Я не посмѣлъ вступать въ разъясненія и, напившись чаю, ушелъ...
На душѣ моей было тяжело, какъ и прежде. — Пойду къ дядѣ Федору Петровичу... У
него поужинаю! сказалъ я и нанялъ извозчика на Поварскую.—Поужинаю—и спать! По нынѣшнимъ временамъ это первое занятіе...
— Дядя дома? спросилъ я.
— Дома, пожалуйте, отвѣчала прислуга. Дядюшка Федоръ Петровичъ, отставной интендантъ, человѣкъ со средствами, жилъ одиноко. Славился онъ своимъ хлѣбосольствомъ, любилъ хорошо поѣсть, но имѣлъ одно дурное качество: никому изъ родственниковъ никогда не давалъ взаймы.

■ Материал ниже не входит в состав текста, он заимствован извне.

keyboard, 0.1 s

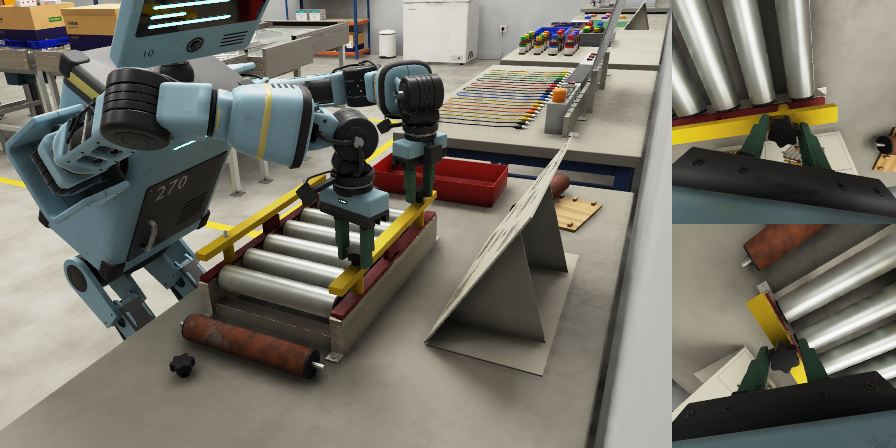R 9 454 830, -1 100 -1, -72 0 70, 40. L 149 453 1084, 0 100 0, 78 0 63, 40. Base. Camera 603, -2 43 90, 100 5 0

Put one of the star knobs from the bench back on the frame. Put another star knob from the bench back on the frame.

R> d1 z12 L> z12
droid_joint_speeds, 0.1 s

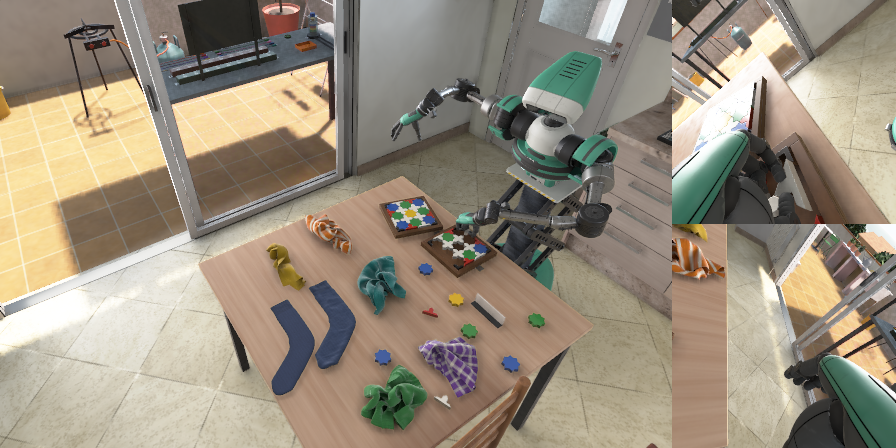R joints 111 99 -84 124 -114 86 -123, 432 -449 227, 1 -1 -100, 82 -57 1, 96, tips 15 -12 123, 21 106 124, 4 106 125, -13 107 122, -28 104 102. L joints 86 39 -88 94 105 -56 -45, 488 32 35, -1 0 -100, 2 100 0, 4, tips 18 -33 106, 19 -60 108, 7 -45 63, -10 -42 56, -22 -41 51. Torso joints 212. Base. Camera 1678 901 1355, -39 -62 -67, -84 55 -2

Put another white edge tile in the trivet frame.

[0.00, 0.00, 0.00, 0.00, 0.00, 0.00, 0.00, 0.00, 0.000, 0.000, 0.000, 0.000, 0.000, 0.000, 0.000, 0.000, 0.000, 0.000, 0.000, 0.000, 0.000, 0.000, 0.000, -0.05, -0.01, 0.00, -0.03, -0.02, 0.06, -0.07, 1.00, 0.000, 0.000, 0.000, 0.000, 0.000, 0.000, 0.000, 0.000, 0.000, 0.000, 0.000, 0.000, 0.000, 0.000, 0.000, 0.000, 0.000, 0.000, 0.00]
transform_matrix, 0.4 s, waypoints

— Дядюшка! началъ я. — Вообразите, я себѣ мѣста не найду, такъ у меня на душѣ скверно...
— Это, Сережа, я знаю отчего! сказалъ дядюшка, глядя на меня пристально.—У тебя катаръ желудка! Ибо теперь ѣда вездѣ преплохая...

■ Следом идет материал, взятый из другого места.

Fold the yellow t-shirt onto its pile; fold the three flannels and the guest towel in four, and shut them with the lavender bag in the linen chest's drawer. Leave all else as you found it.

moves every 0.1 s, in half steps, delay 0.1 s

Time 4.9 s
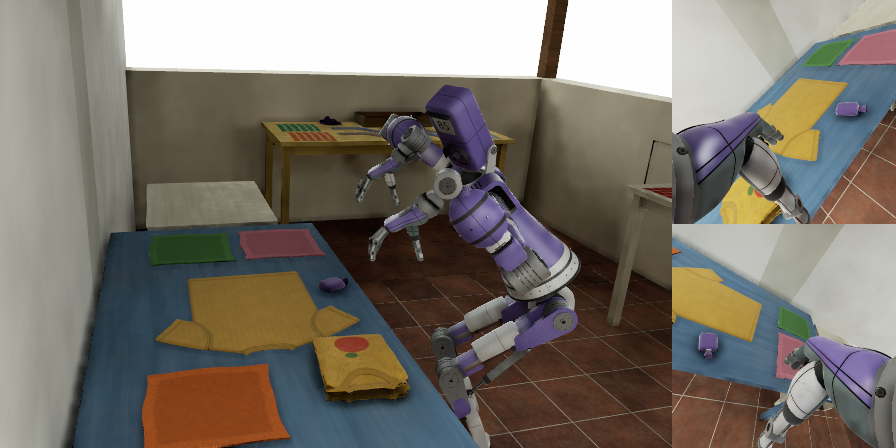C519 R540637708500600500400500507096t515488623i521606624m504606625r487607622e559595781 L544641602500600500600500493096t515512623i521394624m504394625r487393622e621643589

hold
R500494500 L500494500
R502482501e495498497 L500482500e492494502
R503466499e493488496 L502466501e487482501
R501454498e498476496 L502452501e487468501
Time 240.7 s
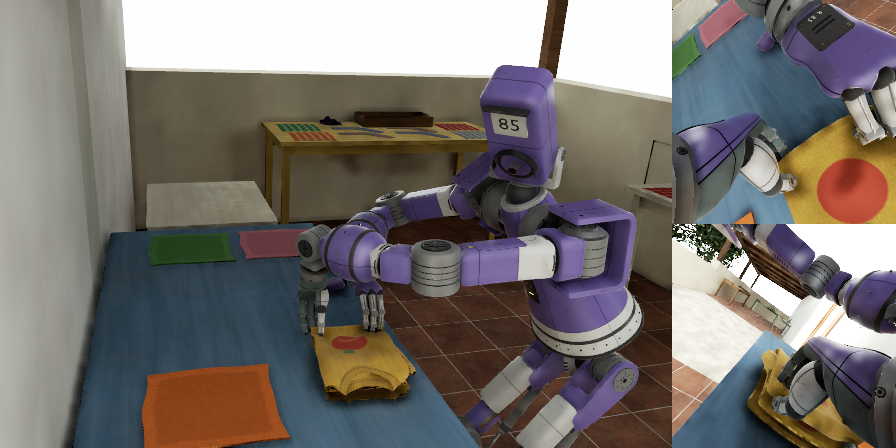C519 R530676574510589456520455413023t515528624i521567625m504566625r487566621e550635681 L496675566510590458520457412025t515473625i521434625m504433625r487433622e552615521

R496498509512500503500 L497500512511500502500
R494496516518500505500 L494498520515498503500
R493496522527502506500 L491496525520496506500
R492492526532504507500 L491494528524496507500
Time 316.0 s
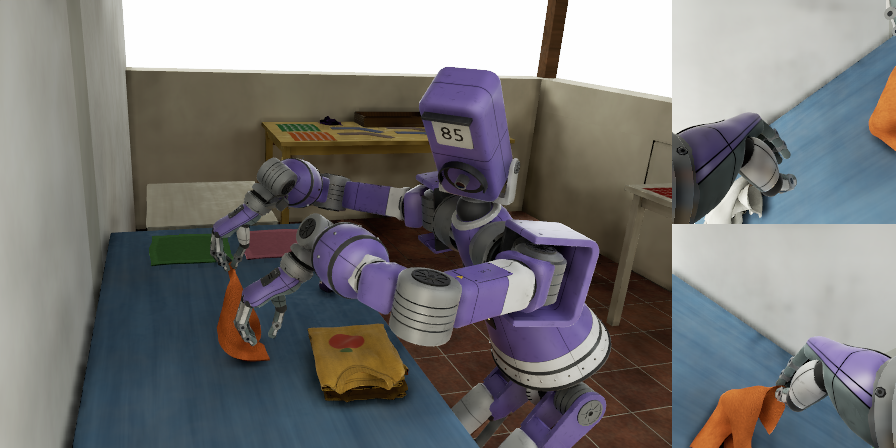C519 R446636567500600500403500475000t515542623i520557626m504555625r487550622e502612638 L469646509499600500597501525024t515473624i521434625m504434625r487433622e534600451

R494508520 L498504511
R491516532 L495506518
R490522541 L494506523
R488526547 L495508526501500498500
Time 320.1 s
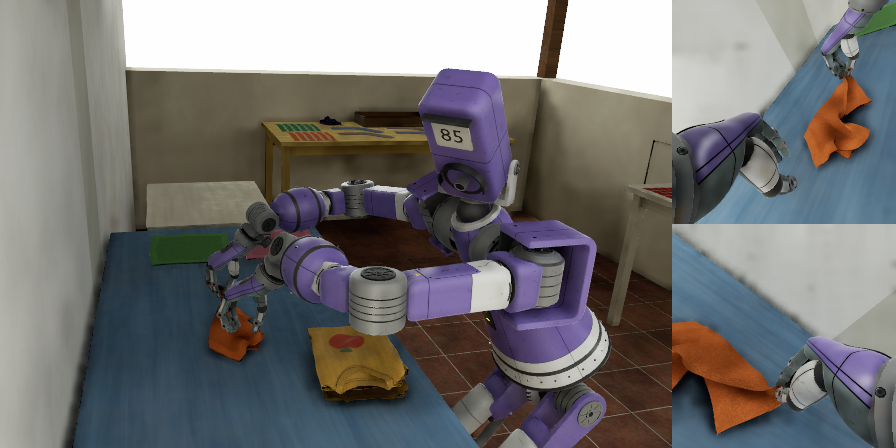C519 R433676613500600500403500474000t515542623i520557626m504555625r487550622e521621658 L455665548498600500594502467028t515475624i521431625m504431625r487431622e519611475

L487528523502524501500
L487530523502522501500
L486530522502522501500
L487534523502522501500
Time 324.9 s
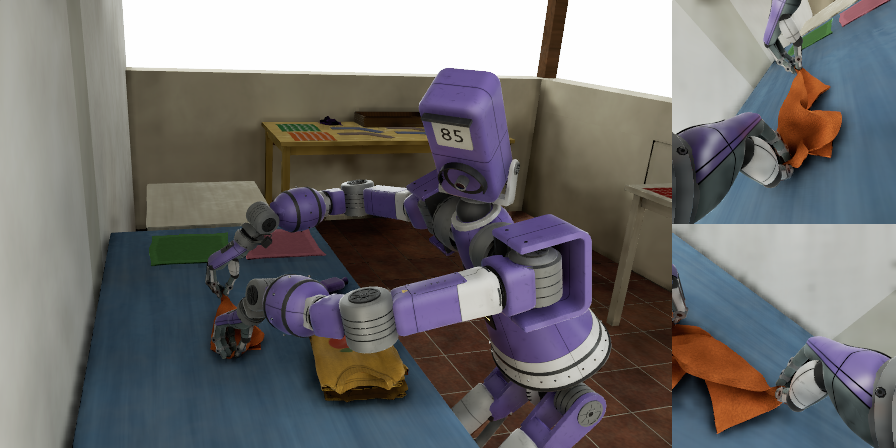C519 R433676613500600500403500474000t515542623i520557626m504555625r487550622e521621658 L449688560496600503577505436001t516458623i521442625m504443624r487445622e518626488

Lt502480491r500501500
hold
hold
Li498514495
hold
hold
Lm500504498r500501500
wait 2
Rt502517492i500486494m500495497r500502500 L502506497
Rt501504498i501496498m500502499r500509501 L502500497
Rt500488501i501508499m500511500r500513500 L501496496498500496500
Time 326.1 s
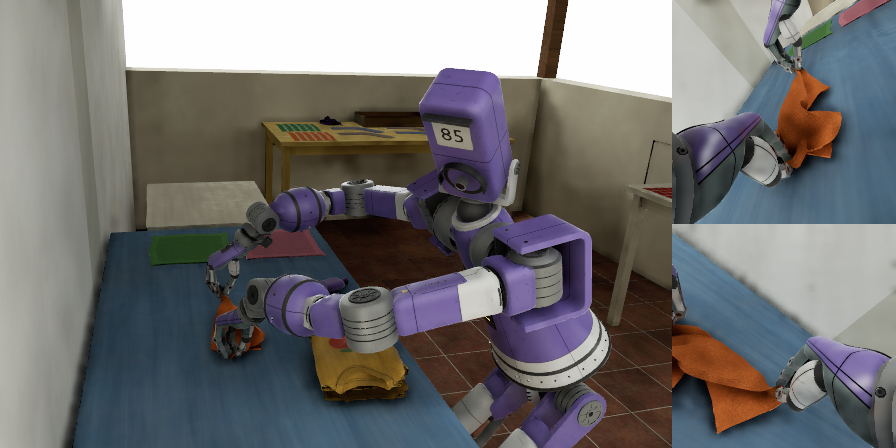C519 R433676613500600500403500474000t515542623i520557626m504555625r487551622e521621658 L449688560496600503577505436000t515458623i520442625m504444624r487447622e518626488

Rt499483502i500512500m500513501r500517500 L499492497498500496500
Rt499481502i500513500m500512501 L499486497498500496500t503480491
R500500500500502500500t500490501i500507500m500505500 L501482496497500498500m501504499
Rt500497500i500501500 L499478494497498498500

— Отнюдь нѣтъ. Я злюсь на безвременье... Вы поглядите вокругъ себя, что за жизнь идетъ, что за ничтожность во всемъ...
— Правильно, племяшъ!! воодушевился дядя,—Великую истину ты изрекъ... но я это сказалъ еще раньше! Скверное время переживаемъ мы; я даже готовъ назвать его не безвременьемъ, а безкормицей.

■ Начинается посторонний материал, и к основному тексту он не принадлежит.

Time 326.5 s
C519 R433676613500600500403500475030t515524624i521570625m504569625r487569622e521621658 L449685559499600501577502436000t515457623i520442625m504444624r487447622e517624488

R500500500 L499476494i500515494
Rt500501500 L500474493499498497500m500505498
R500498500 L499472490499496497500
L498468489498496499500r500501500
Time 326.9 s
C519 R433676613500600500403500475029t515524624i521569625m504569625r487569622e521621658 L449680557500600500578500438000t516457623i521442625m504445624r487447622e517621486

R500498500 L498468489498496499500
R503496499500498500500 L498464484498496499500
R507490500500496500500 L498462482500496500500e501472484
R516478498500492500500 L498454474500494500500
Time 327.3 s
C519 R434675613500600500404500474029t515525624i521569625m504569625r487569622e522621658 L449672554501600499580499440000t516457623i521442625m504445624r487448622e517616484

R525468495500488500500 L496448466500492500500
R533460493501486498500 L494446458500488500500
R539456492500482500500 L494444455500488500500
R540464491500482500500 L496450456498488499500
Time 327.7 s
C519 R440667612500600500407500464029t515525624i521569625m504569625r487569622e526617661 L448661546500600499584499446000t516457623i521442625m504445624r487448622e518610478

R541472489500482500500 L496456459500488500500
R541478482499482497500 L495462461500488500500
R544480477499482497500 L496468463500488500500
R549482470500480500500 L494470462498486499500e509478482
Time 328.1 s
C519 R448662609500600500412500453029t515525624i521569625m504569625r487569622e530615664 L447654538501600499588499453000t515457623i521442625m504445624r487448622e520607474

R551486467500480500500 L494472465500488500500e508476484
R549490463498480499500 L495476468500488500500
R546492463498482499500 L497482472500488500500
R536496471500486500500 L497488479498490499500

— То-есть, почему же? не понялъ я.— Напротивъ, въ нынѣшнемъ году былъ великолѣпный урожай, три раза травы косили!
— Да, а вотъ поди-жъ ты: сѣнокосъ удивительный, а черкасская говядина ни шиша не стоитъ! сказалъ дядя,—Бывало, я иду въ ресторанъ, зову буфетчика и командую: такъ и такъ, братецъ, вели мнѣ подать ростбифъ, куропатокъ, соусъ провансаль и... чего-нибудь этакаго! И сейчасъ, мой другъ, несутъ мнѣ: ростбифъ — не ростбифъ, а кровавый
пухъ необыкновенной вкусности; куропатки чуть не сами въ ротъ съ тарелки летятъ и таютъ на зубахъ; соусъ провансаль — восторгъ и упоенье, а «что-нибудь этакое», то-есть, я говорю и про закуску, и про пирожное,— просто съ пальцами откусишь... А теперь!? Теперь, братъ, говядина сдѣлалась бездарной, куропатки пошли декадентскія (ни рыба, ни мясо), всякіе соусы и закуски — одинъ символъ фальсифицированный... Да и повара... охъ, гдѣ тѣ искусники, гдѣ тѣ большіе таланты, которые могли васъ закормить до четырехъ ударовъ и даже до натуральной смерти!? Гдѣ это славное племя? Что оно намъ оставило? — Одну дрянь, какихъ-то кухарченокъ, пачкуновъ, отравителей... Правда твоя, племянничекъ: злое, безкормное безвременье переживаемъ мы!! Тьфу!!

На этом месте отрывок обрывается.